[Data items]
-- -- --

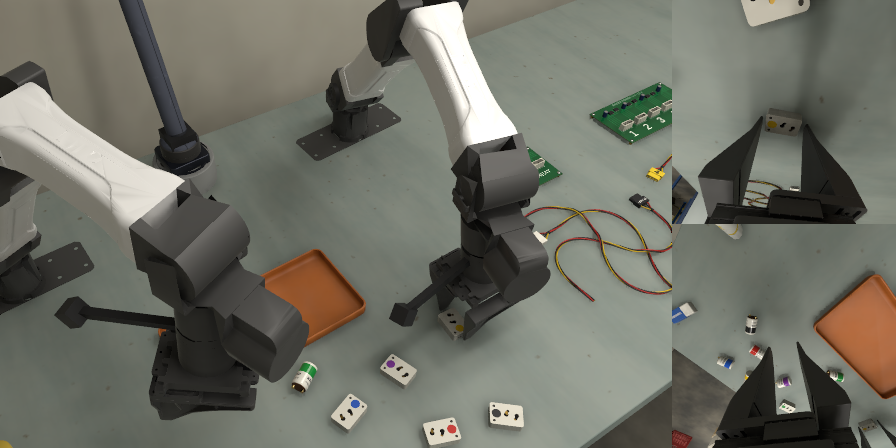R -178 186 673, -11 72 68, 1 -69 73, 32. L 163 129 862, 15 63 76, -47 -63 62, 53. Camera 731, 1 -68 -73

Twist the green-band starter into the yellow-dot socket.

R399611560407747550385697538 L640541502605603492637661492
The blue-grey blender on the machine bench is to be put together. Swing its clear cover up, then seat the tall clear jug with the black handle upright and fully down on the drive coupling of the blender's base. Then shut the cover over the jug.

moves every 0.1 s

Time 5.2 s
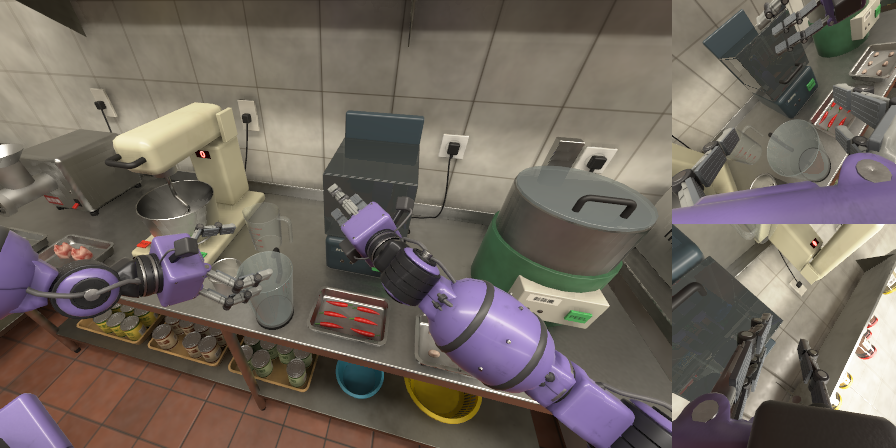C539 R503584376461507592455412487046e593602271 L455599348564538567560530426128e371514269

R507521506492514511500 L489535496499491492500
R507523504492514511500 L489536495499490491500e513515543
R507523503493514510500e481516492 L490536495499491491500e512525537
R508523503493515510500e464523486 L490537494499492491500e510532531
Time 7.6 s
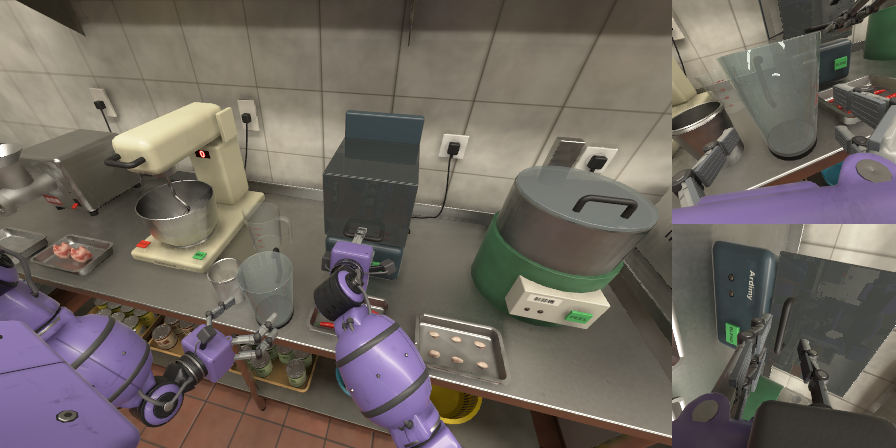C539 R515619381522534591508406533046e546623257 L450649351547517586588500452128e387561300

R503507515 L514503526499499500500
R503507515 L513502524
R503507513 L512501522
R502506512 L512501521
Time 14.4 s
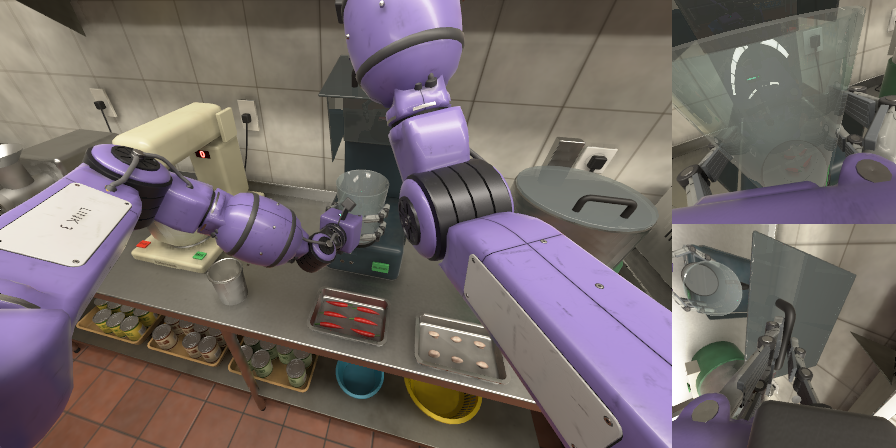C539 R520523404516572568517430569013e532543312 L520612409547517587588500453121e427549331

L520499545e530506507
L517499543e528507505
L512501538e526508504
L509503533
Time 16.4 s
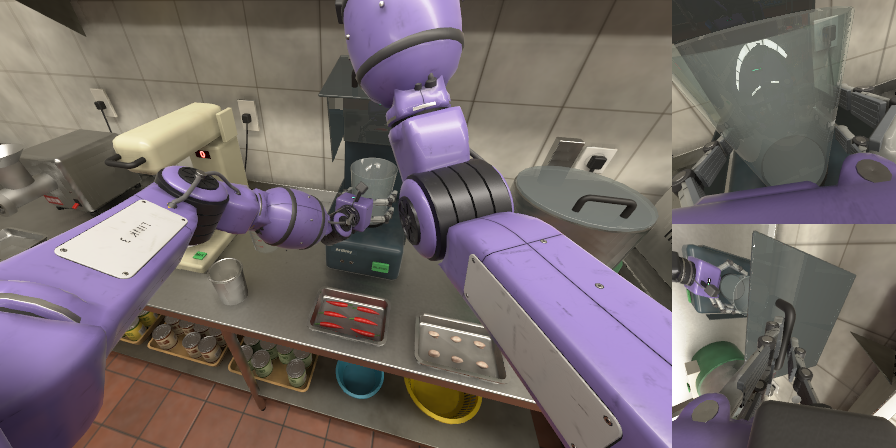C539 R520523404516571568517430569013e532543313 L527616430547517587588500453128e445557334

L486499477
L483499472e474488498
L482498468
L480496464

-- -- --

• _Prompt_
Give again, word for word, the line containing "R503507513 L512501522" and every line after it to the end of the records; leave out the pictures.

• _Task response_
R503507513 L512501522
R502506512 L512501521
Time 14.4 s
C539 R520523404516572568517430569013e532543312 L520612409547517587588500453121e427549331

L520499545e530506507
L517499543e528507505
L512501538e526508504
L509503533
Time 16.4 s
C539 R520523404516571568517430569013e532543313 L527616430547517587588500453128e445557334

L486499477
L483499472e474488498
L482498468
L480496464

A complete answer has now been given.